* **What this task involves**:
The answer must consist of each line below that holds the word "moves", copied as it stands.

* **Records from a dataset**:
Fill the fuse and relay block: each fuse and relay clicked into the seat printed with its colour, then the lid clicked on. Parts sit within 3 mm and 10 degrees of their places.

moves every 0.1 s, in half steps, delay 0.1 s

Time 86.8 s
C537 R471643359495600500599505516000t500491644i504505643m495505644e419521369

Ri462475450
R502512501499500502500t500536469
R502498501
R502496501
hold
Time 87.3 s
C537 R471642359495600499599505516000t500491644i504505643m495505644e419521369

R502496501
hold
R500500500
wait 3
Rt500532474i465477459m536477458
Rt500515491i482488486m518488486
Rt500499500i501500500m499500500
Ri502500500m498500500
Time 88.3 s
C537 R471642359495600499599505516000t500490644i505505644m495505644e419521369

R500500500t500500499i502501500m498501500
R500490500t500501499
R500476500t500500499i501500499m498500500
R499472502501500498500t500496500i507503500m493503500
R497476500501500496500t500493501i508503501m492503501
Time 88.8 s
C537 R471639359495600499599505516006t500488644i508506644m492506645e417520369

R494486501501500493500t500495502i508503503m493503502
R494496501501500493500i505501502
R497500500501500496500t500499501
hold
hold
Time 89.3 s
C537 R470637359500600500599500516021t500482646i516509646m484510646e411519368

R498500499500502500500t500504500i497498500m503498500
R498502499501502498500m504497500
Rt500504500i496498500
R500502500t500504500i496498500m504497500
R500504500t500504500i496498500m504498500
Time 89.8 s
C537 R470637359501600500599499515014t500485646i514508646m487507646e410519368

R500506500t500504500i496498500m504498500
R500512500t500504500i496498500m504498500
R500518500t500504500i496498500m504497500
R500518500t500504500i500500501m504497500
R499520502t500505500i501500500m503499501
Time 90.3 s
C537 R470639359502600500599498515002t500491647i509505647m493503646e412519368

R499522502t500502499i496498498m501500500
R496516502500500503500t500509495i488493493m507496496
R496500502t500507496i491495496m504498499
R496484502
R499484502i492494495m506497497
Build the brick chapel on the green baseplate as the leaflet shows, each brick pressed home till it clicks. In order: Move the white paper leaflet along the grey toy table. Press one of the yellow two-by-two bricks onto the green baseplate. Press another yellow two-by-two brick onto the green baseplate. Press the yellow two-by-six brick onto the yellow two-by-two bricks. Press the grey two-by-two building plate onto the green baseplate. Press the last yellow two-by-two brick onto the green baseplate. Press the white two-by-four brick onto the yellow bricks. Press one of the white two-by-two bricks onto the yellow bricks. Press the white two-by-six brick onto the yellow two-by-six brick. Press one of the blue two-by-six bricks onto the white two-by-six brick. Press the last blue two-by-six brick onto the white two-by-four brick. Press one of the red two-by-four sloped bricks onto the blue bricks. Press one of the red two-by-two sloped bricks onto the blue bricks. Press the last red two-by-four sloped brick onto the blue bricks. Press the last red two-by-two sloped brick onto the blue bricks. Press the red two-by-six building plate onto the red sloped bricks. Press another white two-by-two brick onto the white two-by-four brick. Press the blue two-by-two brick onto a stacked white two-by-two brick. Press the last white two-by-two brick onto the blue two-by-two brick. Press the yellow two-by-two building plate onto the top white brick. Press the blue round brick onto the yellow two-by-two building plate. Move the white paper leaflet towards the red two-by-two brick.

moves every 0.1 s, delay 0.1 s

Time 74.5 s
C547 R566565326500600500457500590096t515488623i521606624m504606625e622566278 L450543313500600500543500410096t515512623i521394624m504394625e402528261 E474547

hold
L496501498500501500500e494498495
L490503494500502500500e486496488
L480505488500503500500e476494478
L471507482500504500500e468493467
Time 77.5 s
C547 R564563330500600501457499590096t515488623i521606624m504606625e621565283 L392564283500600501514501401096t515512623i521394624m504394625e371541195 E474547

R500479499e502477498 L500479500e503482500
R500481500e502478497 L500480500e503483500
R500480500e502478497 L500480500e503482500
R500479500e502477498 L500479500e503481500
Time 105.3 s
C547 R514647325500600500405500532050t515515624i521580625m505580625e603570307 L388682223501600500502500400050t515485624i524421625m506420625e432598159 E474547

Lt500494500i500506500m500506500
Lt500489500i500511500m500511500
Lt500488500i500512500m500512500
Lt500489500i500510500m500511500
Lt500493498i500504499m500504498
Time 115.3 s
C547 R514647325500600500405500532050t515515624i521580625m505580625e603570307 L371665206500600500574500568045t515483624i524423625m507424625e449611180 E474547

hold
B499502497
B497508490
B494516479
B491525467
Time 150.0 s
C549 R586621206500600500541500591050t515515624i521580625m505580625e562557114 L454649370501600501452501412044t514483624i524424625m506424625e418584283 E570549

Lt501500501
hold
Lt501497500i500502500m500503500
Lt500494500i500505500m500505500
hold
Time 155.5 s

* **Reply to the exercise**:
moves every 0.1 s, in half steps, delay 0.1 s
moves every 0.1 s, delay 0.1 s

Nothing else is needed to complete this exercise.